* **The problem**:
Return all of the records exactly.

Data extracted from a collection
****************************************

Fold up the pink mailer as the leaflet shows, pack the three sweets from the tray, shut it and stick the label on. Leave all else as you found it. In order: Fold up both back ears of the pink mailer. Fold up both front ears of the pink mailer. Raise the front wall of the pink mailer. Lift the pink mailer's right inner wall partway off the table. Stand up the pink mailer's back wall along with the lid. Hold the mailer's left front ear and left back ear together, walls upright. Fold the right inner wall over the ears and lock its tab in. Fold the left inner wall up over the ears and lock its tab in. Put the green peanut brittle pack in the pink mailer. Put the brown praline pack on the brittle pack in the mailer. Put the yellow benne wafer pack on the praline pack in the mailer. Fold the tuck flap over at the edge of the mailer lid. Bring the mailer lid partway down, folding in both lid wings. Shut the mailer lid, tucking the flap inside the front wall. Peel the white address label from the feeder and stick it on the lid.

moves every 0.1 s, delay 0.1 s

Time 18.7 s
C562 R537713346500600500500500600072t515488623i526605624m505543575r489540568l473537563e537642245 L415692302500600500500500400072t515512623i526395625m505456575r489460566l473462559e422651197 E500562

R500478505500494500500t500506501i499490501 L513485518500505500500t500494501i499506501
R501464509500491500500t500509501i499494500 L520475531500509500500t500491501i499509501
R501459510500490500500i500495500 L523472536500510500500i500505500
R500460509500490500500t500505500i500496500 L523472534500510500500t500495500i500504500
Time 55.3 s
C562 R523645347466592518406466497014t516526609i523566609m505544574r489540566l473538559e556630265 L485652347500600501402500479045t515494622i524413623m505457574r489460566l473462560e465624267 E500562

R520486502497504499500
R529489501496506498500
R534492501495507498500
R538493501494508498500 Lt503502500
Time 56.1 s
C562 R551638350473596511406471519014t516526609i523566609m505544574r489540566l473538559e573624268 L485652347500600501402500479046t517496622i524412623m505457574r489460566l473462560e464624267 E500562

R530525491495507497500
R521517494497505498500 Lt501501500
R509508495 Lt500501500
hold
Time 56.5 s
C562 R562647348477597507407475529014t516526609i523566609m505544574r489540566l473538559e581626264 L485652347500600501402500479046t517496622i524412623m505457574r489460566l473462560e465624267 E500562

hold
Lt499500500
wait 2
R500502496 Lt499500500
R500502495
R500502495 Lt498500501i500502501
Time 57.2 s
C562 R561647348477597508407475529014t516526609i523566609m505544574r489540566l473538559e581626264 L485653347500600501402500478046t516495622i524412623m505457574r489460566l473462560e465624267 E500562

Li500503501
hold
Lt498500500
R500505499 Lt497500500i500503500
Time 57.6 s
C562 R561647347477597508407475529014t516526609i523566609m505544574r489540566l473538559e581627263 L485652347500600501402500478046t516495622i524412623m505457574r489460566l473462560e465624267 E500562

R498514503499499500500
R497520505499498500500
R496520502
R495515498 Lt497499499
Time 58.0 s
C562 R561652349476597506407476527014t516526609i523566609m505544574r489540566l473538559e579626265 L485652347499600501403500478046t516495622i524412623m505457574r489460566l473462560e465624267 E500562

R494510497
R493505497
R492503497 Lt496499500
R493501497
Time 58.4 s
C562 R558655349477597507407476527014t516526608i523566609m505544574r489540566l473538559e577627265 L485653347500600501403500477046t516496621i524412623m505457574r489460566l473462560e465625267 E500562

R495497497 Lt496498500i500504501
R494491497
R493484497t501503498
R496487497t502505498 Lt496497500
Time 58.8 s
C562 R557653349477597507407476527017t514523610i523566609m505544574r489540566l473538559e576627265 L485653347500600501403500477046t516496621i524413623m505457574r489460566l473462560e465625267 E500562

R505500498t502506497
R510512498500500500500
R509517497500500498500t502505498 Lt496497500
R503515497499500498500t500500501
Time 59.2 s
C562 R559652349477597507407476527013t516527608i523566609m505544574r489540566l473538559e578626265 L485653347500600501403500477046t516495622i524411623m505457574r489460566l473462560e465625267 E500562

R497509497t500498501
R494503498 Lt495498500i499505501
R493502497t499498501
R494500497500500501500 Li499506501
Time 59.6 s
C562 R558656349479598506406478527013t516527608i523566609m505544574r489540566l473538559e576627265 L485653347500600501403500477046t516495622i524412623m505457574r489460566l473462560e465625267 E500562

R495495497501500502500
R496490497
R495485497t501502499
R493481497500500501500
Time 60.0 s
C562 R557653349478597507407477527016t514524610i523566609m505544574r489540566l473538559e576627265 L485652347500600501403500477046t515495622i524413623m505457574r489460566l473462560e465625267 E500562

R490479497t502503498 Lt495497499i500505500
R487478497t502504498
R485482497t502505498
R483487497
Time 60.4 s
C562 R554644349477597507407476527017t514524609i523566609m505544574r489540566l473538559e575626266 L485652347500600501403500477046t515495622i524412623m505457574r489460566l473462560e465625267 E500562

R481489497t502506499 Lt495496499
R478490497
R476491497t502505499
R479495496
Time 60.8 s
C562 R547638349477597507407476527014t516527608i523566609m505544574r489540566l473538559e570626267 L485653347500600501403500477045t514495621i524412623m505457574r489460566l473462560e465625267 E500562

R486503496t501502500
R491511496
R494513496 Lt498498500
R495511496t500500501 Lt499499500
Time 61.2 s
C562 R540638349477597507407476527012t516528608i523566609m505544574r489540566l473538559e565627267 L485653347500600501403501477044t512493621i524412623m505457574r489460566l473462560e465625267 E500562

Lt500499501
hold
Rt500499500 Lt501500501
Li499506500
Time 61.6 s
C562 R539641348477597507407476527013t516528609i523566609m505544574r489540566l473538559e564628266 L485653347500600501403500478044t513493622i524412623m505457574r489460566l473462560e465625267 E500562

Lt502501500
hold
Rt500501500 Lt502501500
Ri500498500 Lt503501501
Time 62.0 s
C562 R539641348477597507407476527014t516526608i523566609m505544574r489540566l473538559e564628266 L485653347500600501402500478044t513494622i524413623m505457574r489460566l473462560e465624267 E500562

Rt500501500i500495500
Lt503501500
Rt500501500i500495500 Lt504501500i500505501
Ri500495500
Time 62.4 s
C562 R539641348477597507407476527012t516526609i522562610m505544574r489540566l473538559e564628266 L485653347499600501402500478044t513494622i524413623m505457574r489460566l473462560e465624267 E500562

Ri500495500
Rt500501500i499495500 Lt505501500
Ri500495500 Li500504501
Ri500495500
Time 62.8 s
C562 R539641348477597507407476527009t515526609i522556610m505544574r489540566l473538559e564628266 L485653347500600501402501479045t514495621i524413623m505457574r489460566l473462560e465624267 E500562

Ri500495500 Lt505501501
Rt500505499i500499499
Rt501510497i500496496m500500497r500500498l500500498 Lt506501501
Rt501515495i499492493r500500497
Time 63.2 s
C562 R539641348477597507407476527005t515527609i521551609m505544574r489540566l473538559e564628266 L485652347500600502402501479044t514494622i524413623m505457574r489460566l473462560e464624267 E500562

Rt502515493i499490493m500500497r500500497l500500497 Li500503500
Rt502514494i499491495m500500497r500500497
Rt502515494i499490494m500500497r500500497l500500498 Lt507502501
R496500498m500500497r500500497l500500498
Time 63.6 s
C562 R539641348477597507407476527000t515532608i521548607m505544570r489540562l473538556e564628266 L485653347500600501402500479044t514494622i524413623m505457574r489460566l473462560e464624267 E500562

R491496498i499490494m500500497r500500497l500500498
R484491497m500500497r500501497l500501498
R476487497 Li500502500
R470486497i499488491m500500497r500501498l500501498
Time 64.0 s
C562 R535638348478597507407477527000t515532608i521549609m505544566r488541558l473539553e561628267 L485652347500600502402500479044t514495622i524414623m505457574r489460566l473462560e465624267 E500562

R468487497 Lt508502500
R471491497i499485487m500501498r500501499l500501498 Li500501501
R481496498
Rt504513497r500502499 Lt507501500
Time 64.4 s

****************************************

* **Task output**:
Fold up the pink mailer as the leaflet shows, pack the three sweets from the tray, shut it and stick the label on. Leave all else as you found it. In order: Fold up both back ears of the pink mailer. Fold up both front ears of the pink mailer. Raise the front wall of the pink mailer. Lift the pink mailer's right inner wall partway off the table. Stand up the pink mailer's back wall along with the lid. Hold the mailer's left front ear and left back ear together, walls upright. Fold the right inner wall over the ears and lock its tab in. Fold the left inner wall up over the ears and lock its tab in. Put the green peanut brittle pack in the pink mailer. Put the brown praline pack on the brittle pack in the mailer. Put the yellow benne wafer pack on the praline pack in the mailer. Fold the tuck flap over at the edge of the mailer lid. Bring the mailer lid partway down, folding in both lid wings. Shut the mailer lid, tucking the flap inside the front wall. Peel the white address label from the feeder and stick it on the lid.

moves every 0.1 s, delay 0.1 s

Time 18.7 s
C562 R537713346500600500500500600072t515488623i526605624m505543575r489540568l473537563e537642245 L415692302500600500500500400072t515512623i526395625m505456575r489460566l473462559e422651197 E500562

R500478505500494500500t500506501i499490501 L513485518500505500500t500494501i499506501
R501464509500491500500t500509501i499494500 L520475531500509500500t500491501i499509501
R501459510500490500500i500495500 L523472536500510500500i500505500
R500460509500490500500t500505500i500496500 L523472534500510500500t500495500i500504500
Time 55.3 s
C562 R523645347466592518406466497014t516526609i523566609m505544574r489540566l473538559e556630265 L485652347500600501402500479045t515494622i524413623m505457574r489460566l473462560e465624267 E500562

R520486502497504499500
R529489501496506498500
R534492501495507498500
R538493501494508498500 Lt503502500
Time 56.1 s
C562 R551638350473596511406471519014t516526609i523566609m505544574r489540566l473538559e573624268 L485652347500600501402500479046t517496622i524412623m505457574r489460566l473462560e464624267 E500562

R530525491495507497500
R521517494497505498500 Lt501501500
R509508495 Lt500501500
hold
Time 56.5 s
C562 R562647348477597507407475529014t516526609i523566609m505544574r489540566l473538559e581626264 L485652347500600501402500479046t517496622i524412623m505457574r489460566l473462560e465624267 E500562

hold
Lt499500500
wait 2
R500502496 Lt499500500
R500502495
R500502495 Lt498500501i500502501
Time 57.2 s
C562 R561647348477597508407475529014t516526609i523566609m505544574r489540566l473538559e581626264 L485653347500600501402500478046t516495622i524412623m505457574r489460566l473462560e465624267 E500562

Li500503501
hold
Lt498500500
R500505499 Lt497500500i500503500
Time 57.6 s
C562 R561647347477597508407475529014t516526609i523566609m505544574r489540566l473538559e581627263 L485652347500600501402500478046t516495622i524412623m505457574r489460566l473462560e465624267 E500562

R498514503499499500500
R497520505499498500500
R496520502
R495515498 Lt497499499
Time 58.0 s
C562 R561652349476597506407476527014t516526609i523566609m505544574r489540566l473538559e579626265 L485652347499600501403500478046t516495622i524412623m505457574r489460566l473462560e465624267 E500562

R494510497
R493505497
R492503497 Lt496499500
R493501497
Time 58.4 s
C562 R558655349477597507407476527014t516526608i523566609m505544574r489540566l473538559e577627265 L485653347500600501403500477046t516496621i524412623m505457574r489460566l473462560e465625267 E500562

R495497497 Lt496498500i500504501
R494491497
R493484497t501503498
R496487497t502505498 Lt496497500
Time 58.8 s
C562 R557653349477597507407476527017t514523610i523566609m505544574r489540566l473538559e576627265 L485653347500600501403500477046t516496621i524413623m505457574r489460566l473462560e465625267 E500562

R505500498t502506497
R510512498500500500500
R509517497500500498500t502505498 Lt496497500
R503515497499500498500t500500501
Time 59.2 s
C562 R559652349477597507407476527013t516527608i523566609m505544574r489540566l473538559e578626265 L485653347500600501403500477046t516495622i524411623m505457574r489460566l473462560e465625267 E500562

R497509497t500498501
R494503498 Lt495498500i499505501
R493502497t499498501
R494500497500500501500 Li499506501
Time 59.6 s
C562 R558656349479598506406478527013t516527608i523566609m505544574r489540566l473538559e576627265 L485653347500600501403500477046t516495622i524412623m505457574r489460566l473462560e465625267 E500562

R495495497501500502500
R496490497
R495485497t501502499
R493481497500500501500
Time 60.0 s
C562 R557653349478597507407477527016t514524610i523566609m505544574r489540566l473538559e576627265 L485652347500600501403500477046t515495622i524413623m505457574r489460566l473462560e465625267 E500562

R490479497t502503498 Lt495497499i500505500
R487478497t502504498
R485482497t502505498
R483487497
Time 60.4 s
C562 R554644349477597507407476527017t514524609i523566609m505544574r489540566l473538559e575626266 L485652347500600501403500477046t515495622i524412623m505457574r489460566l473462560e465625267 E500562

R481489497t502506499 Lt495496499
R478490497
R476491497t502505499
R479495496
Time 60.8 s
C562 R547638349477597507407476527014t516527608i523566609m505544574r489540566l473538559e570626267 L485653347500600501403500477045t514495621i524412623m505457574r489460566l473462560e465625267 E500562

R486503496t501502500
R491511496
R494513496 Lt498498500
R495511496t500500501 Lt499499500
Time 61.2 s
C562 R540638349477597507407476527012t516528608i523566609m505544574r489540566l473538559e565627267 L485653347500600501403501477044t512493621i524412623m505457574r489460566l473462560e465625267 E500562

Lt500499501
hold
Rt500499500 Lt501500501
Li499506500
Time 61.6 s
C562 R539641348477597507407476527013t516528609i523566609m505544574r489540566l473538559e564628266 L485653347500600501403500478044t513493622i524412623m505457574r489460566l473462560e465625267 E500562

Lt502501500
hold
Rt500501500 Lt502501500
Ri500498500 Lt503501501
Time 62.0 s
C562 R539641348477597507407476527014t516526608i523566609m505544574r489540566l473538559e564628266 L485653347500600501402500478044t513494622i524413623m505457574r489460566l473462560e465624267 E500562

Rt500501500i500495500
Lt503501500
Rt500501500i500495500 Lt504501500i500505501
Ri500495500
Time 62.4 s
C562 R539641348477597507407476527012t516526609i522562610m505544574r489540566l473538559e564628266 L485653347499600501402500478044t513494622i524413623m505457574r489460566l473462560e465624267 E500562

Ri500495500
Rt500501500i499495500 Lt505501500
Ri500495500 Li500504501
Ri500495500
Time 62.8 s
C562 R539641348477597507407476527009t515526609i522556610m505544574r489540566l473538559e564628266 L485653347500600501402501479045t514495621i524413623m505457574r489460566l473462560e465624267 E500562

Ri500495500 Lt505501501
Rt500505499i500499499
Rt501510497i500496496m500500497r500500498l500500498 Lt506501501
Rt501515495i499492493r500500497
Time 63.2 s
C562 R539641348477597507407476527005t515527609i521551609m505544574r489540566l473538559e564628266 L485652347500600502402501479044t514494622i524413623m505457574r489460566l473462560e464624267 E500562

Rt502515493i499490493m500500497r500500497l500500497 Li500503500
Rt502514494i499491495m500500497r500500497
Rt502515494i499490494m500500497r500500497l500500498 Lt507502501
R496500498m500500497r500500497l500500498
Time 63.6 s
C562 R539641348477597507407476527000t515532608i521548607m505544570r489540562l473538556e564628266 L485653347500600501402500479044t514494622i524413623m505457574r489460566l473462560e464624267 E500562

R491496498i499490494m500500497r500500497l500500498
R484491497m500500497r500501497l500501498
R476487497 Li500502500
R470486497i499488491m500500497r500501498l500501498
Time 64.0 s
C562 R535638348478597507407477527000t515532608i521549609m505544566r488541558l473539553e561628267 L485652347500600502402500479044t514495622i524414623m505457574r489460566l473462560e465624267 E500562

R468487497 Lt508502500
R471491497i499485487m500501498r500501499l500501498 Li500501501
R481496498
Rt504513497r500502499 Lt507501500
Time 64.4 s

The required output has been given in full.